7. Hold the GLP-1 during acute psychiatric decompensation. Not because the medication caused it, but because adding GI side effects to a mental health crisis helps no one.

Bottom line

• The five-dataset convergence is unusually clean: SELECT, STEP, Wang TriNetX, Wadden post-hoc, Ueda Nordic registry, and the McIntyre FAERS Bradford-Hill analysis all point the same direction. GLP-1s do not cause depression or suicidality.
• Depression scores improve modestly on semaglutide (Wadden 2024^[4]). Incident suicidal ideation is lower in EHR cohorts (Wang 2024^[3]). The Nordic registry shows no association with suicide death (Ueda 2024^[5]).
• No clinically significant interactions with SSRIs, SNRIs, bupropion, or lithium. Contrave is the genuine exception and carries a boxed warning + seizure threshold + eating- disorder contraindications that pure GLP-1s do not.
• Antipsychotic-induced weight gain responds to GLP-1 therapy (Larsen 2017 JAMA Psychiatry^[8]) without compromising antipsychotic efficacy.
• Lithium co-administration requires hydration counseling and serum-level monitoring during GI side effects. Not a contraindication, a monitoring layer.
• Active anorexia, unstable bulimia, suicidal ideation with plan, or untreated severe MDD warrants psychiatric stabilization first. Once stable, the same weight outcomes are achievable (Bollinger 2025^[10]).
• Coordinate. Document. Use PHQ-9 and GAD-7. Save 988 in the phone.

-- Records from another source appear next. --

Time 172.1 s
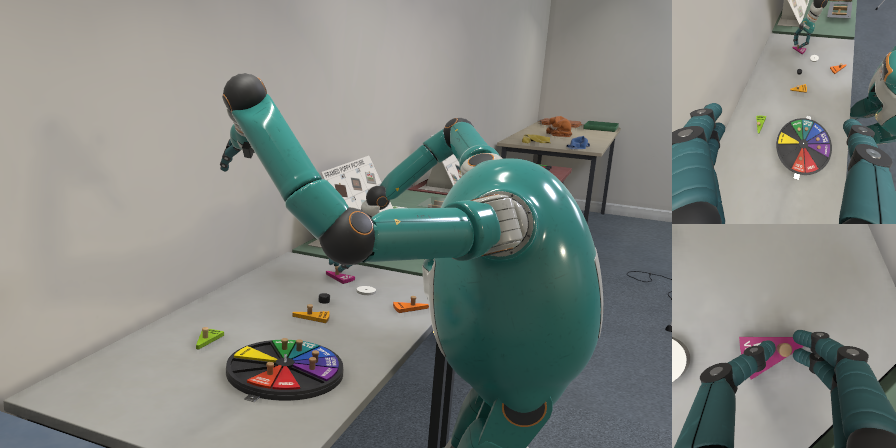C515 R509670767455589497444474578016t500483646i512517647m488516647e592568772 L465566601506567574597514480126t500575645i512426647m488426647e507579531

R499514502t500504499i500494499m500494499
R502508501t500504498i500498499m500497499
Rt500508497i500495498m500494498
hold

Related research and tools

• FDA + EMA postmarket surveillance arc on GLP-1 and suicidality — the detailed regulatory history and the Section 5 warning removal
• GLP-1 anhedonia and emotional blunting — the reward-blunting phenomenology that is real and is not depression
• SSRI + GLP-1 interactions and combined use — the per-drug verbatim FDA-label walkthrough
• Antidepressants and weight on a GLP-1 — the cross-class weight-effect comparison
• Does anxiety cause weight loss? — the bidirectional anxiety + weight question
• Does buspirone cause weight loss? — the weight-neutral anxiolytic option
• Contrave (naltrexone + bupropion) evidence review — the boxed warning, seizure threshold, and eating- disorder contraindications
• Bupropion (Wellbutrin) weight effects — the modest weight-reducing antidepressant option
• Paxil (paroxetine) weight effects — the worst-offender SSRI for weight gain
• Prozac (fluoxetine) weight effects — the relatively weight-neutral SSRI
• Stress, cortisol, and food noise on a GLP-1 — the broader psychological backdrop
• What to eat on a GLP-1: the protein-first guide — the meal-pattern evidence base

Important disclaimer. This article is educational and does not constitute medical advice. Patients with active or recent suicidal ideation should contact 988 (Suicide and Crisis Lifeline) or text HOME to 741741 (Crisis Text Line) immediately and should not initiate or adjust any weight-loss medication without coordinated psychiatric care. Patients on lithium, valproate, or other narrow-therapeutic- index psychiatric medications require serum-level monitoring when starting or escalating a GLP-1. Active anorexia nervosa or unstable bulimia nervosa is a contraindication to weight- loss pharmacotherapy. Decisions about adding, switching, or stopping psychiatric medications must be made with the prescribing psychiatrist. PMIDs were independently verified against the PubMed E-utilities API on 2026-05-28; FDA label statements were verified verbatim from DailyMed.

Last verified: 2026-05-28. Next review: every 6 months, or sooner if new RCT or large-cohort data on GLP-1 psychiatric safety are published.